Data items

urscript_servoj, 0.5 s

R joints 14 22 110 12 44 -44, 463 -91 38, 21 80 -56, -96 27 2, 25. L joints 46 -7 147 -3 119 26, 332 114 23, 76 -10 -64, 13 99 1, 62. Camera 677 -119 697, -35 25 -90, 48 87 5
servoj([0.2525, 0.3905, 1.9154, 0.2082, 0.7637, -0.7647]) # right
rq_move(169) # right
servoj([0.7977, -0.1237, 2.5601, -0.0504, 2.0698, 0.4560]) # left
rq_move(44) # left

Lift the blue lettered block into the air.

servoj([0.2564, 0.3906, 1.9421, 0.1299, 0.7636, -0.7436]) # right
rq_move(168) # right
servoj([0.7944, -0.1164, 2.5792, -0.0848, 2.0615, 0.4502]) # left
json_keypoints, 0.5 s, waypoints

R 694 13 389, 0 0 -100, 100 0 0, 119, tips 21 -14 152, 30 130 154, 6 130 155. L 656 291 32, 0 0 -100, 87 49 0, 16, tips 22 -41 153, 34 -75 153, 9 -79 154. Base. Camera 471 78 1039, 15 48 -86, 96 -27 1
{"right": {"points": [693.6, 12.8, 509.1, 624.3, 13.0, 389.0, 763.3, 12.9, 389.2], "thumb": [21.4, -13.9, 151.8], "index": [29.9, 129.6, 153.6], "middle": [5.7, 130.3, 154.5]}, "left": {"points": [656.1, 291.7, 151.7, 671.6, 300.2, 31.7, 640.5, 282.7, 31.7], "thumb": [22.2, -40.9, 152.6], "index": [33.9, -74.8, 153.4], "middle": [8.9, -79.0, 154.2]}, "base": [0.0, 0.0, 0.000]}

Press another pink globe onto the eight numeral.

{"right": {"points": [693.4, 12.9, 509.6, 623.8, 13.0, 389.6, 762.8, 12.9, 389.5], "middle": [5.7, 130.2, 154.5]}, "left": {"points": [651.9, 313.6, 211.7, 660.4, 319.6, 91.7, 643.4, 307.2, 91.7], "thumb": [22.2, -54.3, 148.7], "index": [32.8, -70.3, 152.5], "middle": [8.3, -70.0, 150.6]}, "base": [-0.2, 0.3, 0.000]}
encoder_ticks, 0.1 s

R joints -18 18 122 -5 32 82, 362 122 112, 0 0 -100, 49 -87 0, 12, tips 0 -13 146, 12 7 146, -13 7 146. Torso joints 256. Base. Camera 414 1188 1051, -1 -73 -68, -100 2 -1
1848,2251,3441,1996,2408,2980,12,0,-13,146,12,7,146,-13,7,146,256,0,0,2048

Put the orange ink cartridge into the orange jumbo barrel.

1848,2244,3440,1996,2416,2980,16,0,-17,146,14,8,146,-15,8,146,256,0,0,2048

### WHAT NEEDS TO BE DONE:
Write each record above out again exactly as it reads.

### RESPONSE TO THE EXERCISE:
urscript_servoj, 0.5 s

R joints 14 22 110 12 44 -44, 463 -91 38, 21 80 -56, -96 27 2, 25. L joints 46 -7 147 -3 119 26, 332 114 23, 76 -10 -64, 13 99 1, 62. Camera 677 -119 697, -35 25 -90, 48 87 5
servoj([0.2525, 0.3905, 1.9154, 0.2082, 0.7637, -0.7647]) # right
rq_move(169) # right
servoj([0.7977, -0.1237, 2.5601, -0.0504, 2.0698, 0.4560]) # left
rq_move(44) # left

Lift the blue lettered block into the air.

servoj([0.2564, 0.3906, 1.9421, 0.1299, 0.7636, -0.7436]) # right
rq_move(168) # right
servoj([0.7944, -0.1164, 2.5792, -0.0848, 2.0615, 0.4502]) # left
json_keypoints, 0.5 s, waypoints

R 694 13 389, 0 0 -100, 100 0 0, 119, tips 21 -14 152, 30 130 154, 6 130 155. L 656 291 32, 0 0 -100, 87 49 0, 16, tips 22 -41 153, 34 -75 153, 9 -79 154. Base. Camera 471 78 1039, 15 48 -86, 96 -27 1
{"right": {"points": [693.6, 12.8, 509.1, 624.3, 13.0, 389.0, 763.3, 12.9, 389.2], "thumb": [21.4, -13.9, 151.8], "index": [29.9, 129.6, 153.6], "middle": [5.7, 130.3, 154.5]}, "left": {"points": [656.1, 291.7, 151.7, 671.6, 300.2, 31.7, 640.5, 282.7, 31.7], "thumb": [22.2, -40.9, 152.6], "index": [33.9, -74.8, 153.4], "middle": [8.9, -79.0, 154.2]}, "base": [0.0, 0.0, 0.000]}

Press another pink globe onto the eight numeral.

{"right": {"points": [693.4, 12.9, 509.6, 623.8, 13.0, 389.6, 762.8, 12.9, 389.5], "middle": [5.7, 130.2, 154.5]}, "left": {"points": [651.9, 313.6, 211.7, 660.4, 319.6, 91.7, 643.4, 307.2, 91.7], "thumb": [22.2, -54.3, 148.7], "index": [32.8, -70.3, 152.5], "middle": [8.3, -70.0, 150.6]}, "base": [-0.2, 0.3, 0.000]}
encoder_ticks, 0.1 s

R joints -18 18 122 -5 32 82, 362 122 112, 0 0 -100, 49 -87 0, 12, tips 0 -13 146, 12 7 146, -13 7 146. Torso joints 256. Base. Camera 414 1188 1051, -1 -73 -68, -100 2 -1
1848,2251,3441,1996,2408,2980,12,0,-13,146,12,7,146,-13,7,146,256,0,0,2048

Put the orange ink cartridge into the orange jumbo barrel.

1848,2244,3440,1996,2416,2980,16,0,-17,146,14,8,146,-15,8,146,256,0,0,2048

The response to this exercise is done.